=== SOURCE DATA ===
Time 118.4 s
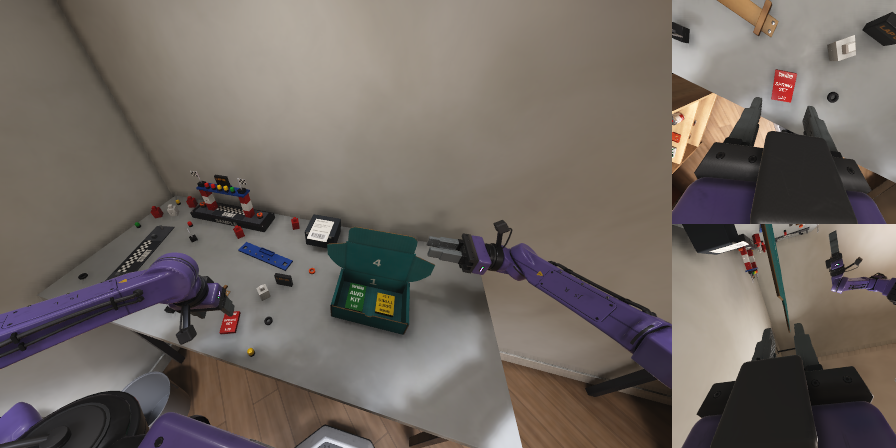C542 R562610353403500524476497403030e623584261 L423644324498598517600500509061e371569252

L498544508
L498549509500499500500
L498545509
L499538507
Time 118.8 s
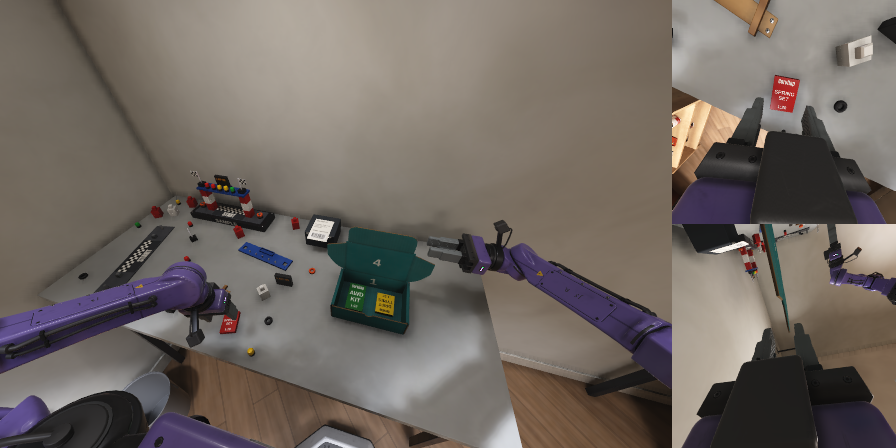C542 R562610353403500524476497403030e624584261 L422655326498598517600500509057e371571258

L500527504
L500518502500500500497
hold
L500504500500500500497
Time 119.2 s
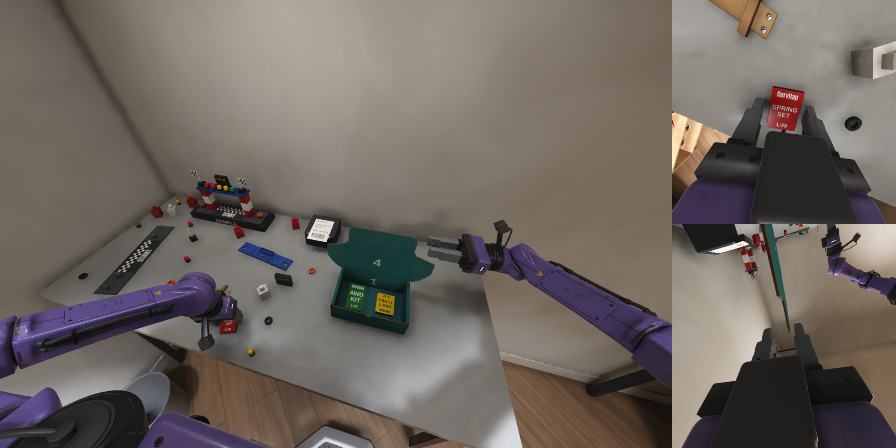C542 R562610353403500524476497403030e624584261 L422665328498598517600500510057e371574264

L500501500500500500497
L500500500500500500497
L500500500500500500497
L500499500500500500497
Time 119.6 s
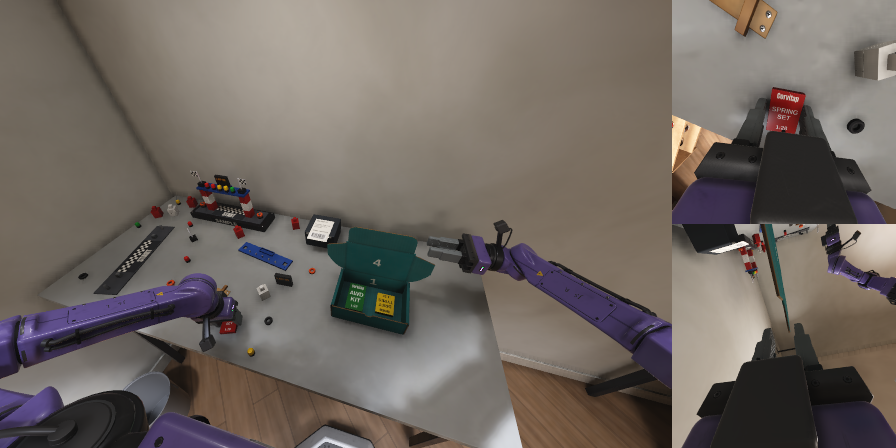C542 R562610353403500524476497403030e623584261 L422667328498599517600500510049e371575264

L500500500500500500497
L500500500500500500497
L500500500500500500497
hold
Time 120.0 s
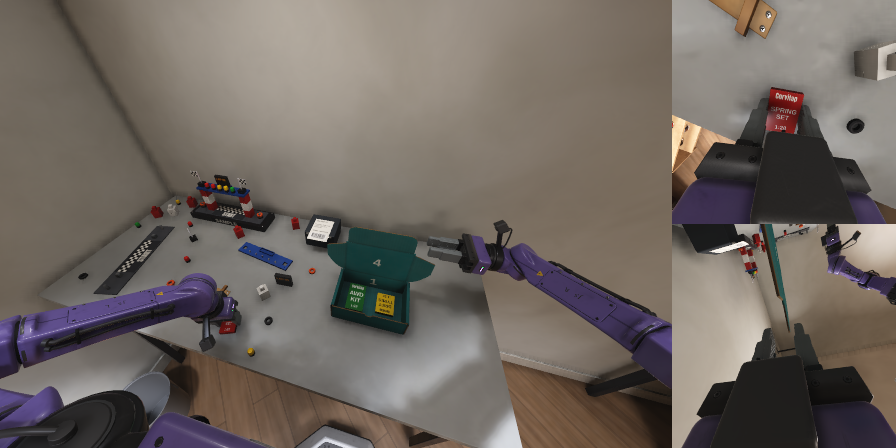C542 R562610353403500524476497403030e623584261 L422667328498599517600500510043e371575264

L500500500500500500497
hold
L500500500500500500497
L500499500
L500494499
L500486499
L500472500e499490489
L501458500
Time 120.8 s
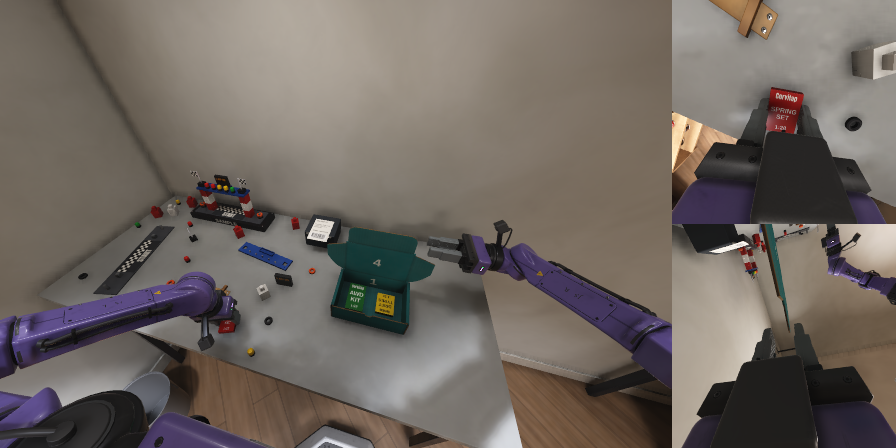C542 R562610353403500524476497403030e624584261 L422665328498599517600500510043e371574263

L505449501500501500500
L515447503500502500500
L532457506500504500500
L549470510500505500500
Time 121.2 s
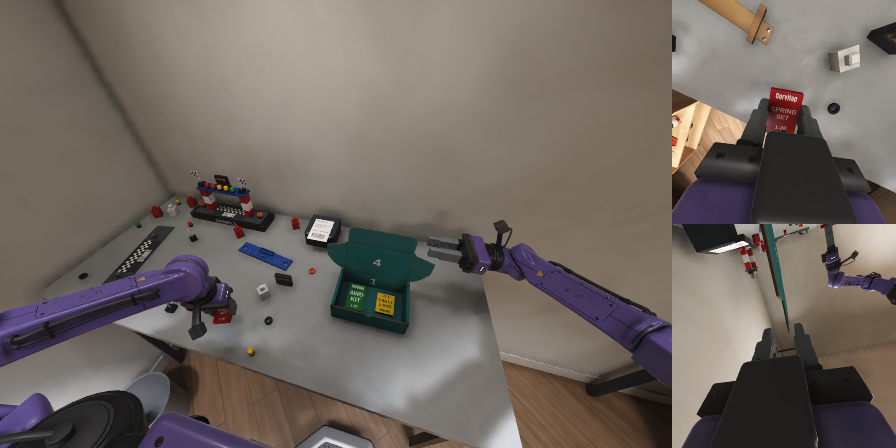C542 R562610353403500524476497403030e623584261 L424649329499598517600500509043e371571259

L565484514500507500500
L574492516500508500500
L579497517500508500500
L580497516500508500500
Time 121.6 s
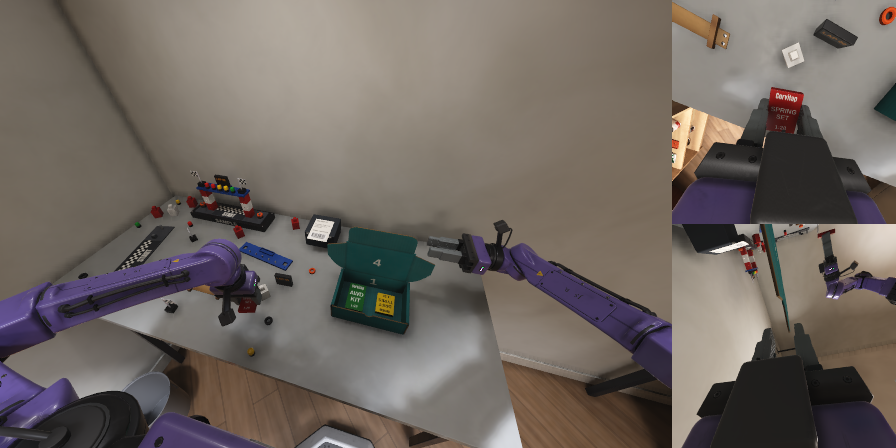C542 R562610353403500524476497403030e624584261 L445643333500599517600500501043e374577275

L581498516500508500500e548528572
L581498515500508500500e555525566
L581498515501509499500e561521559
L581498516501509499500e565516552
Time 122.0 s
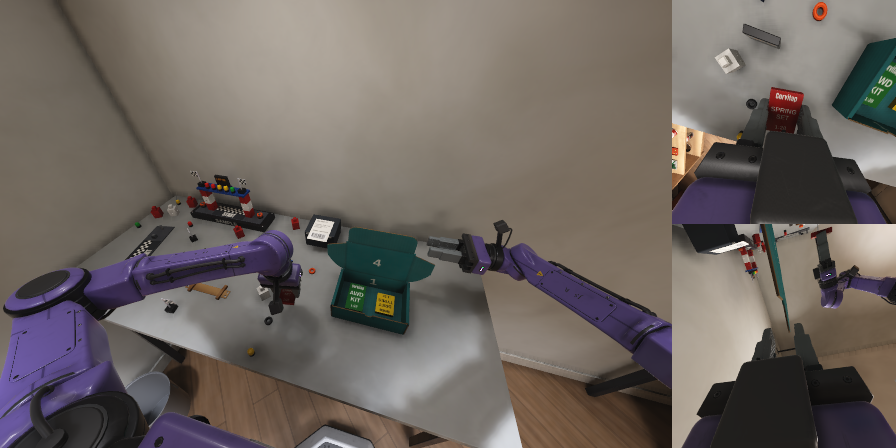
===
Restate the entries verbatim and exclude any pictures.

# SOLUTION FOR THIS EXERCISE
Time 118.4 s
C542 R562610353403500524476497403030e623584261 L423644324498598517600500509061e371569252

L498544508
L498549509500499500500
L498545509
L499538507
Time 118.8 s
C542 R562610353403500524476497403030e624584261 L422655326498598517600500509057e371571258

L500527504
L500518502500500500497
hold
L500504500500500500497
Time 119.2 s
C542 R562610353403500524476497403030e624584261 L422665328498598517600500510057e371574264

L500501500500500500497
L500500500500500500497
L500500500500500500497
L500499500500500500497
Time 119.6 s
C542 R562610353403500524476497403030e623584261 L422667328498599517600500510049e371575264

L500500500500500500497
L500500500500500500497
L500500500500500500497
hold
Time 120.0 s
C542 R562610353403500524476497403030e623584261 L422667328498599517600500510043e371575264

L500500500500500500497
hold
L500500500500500500497
L500499500
L500494499
L500486499
L500472500e499490489
L501458500
Time 120.8 s
C542 R562610353403500524476497403030e624584261 L422665328498599517600500510043e371574263

L505449501500501500500
L515447503500502500500
L532457506500504500500
L549470510500505500500
Time 121.2 s
C542 R562610353403500524476497403030e623584261 L424649329499598517600500509043e371571259

L565484514500507500500
L574492516500508500500
L579497517500508500500
L580497516500508500500
Time 121.6 s
C542 R562610353403500524476497403030e624584261 L445643333500599517600500501043e374577275

L581498516500508500500e548528572
L581498515500508500500e555525566
L581498515501509499500e561521559
L581498516501509499500e565516552
Time 122.0 s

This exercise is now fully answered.